O Akatu conversou com Cosima Dannoritzer para saber mais sobre a realização do filme e os impactos econômicos, sociais e ambientais desse aspecto que permeia a cadeia produtiva dos itens de consumo mais comuns na vida das pessoas. Os episódios relatados no documentário são facilmente identificáveis em qualquer parte do mundo. Afinal, quem nunca se deparou com uma impressora que parou de funcionar com apenas um ano de uso, tentou consertá-la e percebeu que era mais barato comprar outra?

Confira os principais trechos da entrevista.

Instituto Akatu – O que a motivou a fazer o documentário?

Cosima Dannoritzer – Eu ouvia falar de lendas sobre a obsolescência programada e todas seguiam o mesmo roteiro: “Era uma vez, um inventor registrou a patente de um produto que duraria para sempre e em seguida o inventor e sua invenção desapareciam sob circunstâncias misteriosas”. A internet está cheia dessas histórias. Queria saber se havia alguma verdade nelas. De fato, a realidade se revelou ainda mais estranha.

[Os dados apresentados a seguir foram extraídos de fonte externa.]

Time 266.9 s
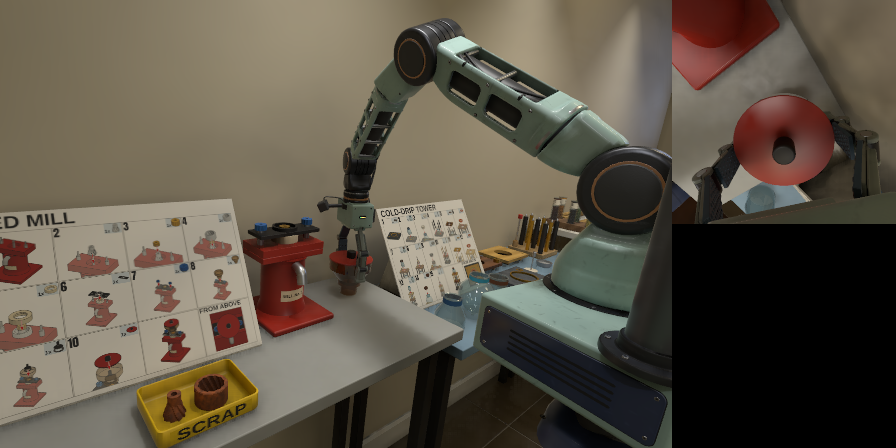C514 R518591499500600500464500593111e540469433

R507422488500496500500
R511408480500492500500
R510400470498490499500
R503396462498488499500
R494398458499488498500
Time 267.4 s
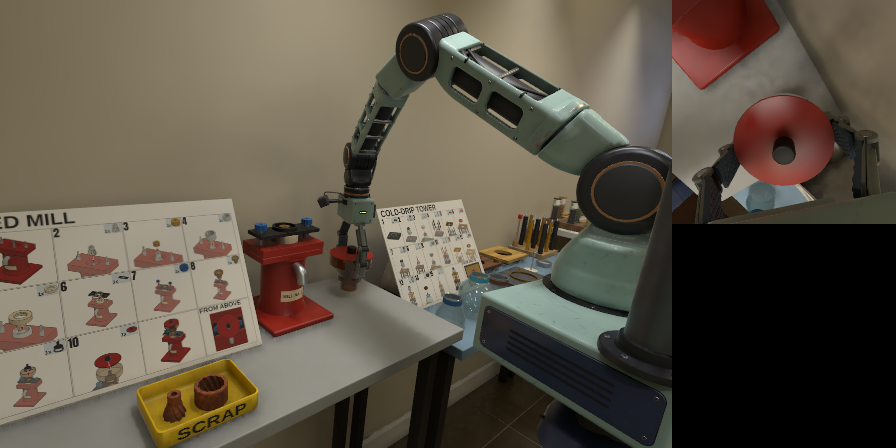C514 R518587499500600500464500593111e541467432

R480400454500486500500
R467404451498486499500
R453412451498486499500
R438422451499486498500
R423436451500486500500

Instituto Akatu – De que informações você partiu para iniciar a fase de pesquisa?

Cosima Dannoritzer – O ponto de partida foram esses boatos, mas minha meta era encontrar evidências sólidas. Despendemos muito tempo discutindo entre nós se algo é verdadeiro ou não ao invés de desvendar os fatos. Quando temos os fatos na mão podemos seguir em frente e decidir se queremos fazer algo sobre ela.

Assim, eu passei um bom tempo pesquisando em diferentes arquivos (em Berlim e em Nova York) para encontrar documentos originais relacionados ao cartel das lâmpadas e para identificar testemunhas de outras histórias como, por exemplo, a das meias de nylon [no documentário um dos casos apresentados é o das meias de nylon que foram projetadas incialmente para durarem anos e, em seguida, foram redesenhadas para durarem menos]. No caso da impressora [outro episódio relatado no filme], fizemos o teste nós mesmos e funcionou! Era muito importante encontrar histórias positivas que pudessem inspirar mudanças [no filme, a equipe consegue solucionar consertar uma impressora a partir da reprogramação de um chip do equipamento que indicava a data em que deveria parar de funcionar]. Não faz sentido fazer as pessoas se sentirem vítimas impotentes diante dessas situações.

Há ainda uma série de livros e relatórios interessantes que forneceram informações de base relevantes. Por exemplo, “The Waste Makers”, de Vance Packard, é o primeiro livro completo  sobre obsolescência programada, publicado nos anos 1960 e cheio de estranhos e maravilhosos exemplos. “Cartels in Action”, um relatório norte-americano dos anos 1940, e o trabalho de Markus Krajewski que dedicou seu pós-doutorado a entender o funcionamento do cartel das lâmpadas também foram boas referências sobre o tema. “Made to Break”, do canadense Giles Slade, é um compilado com excelentes resumos de alguns dos últimos trabalhos realizados nessa área.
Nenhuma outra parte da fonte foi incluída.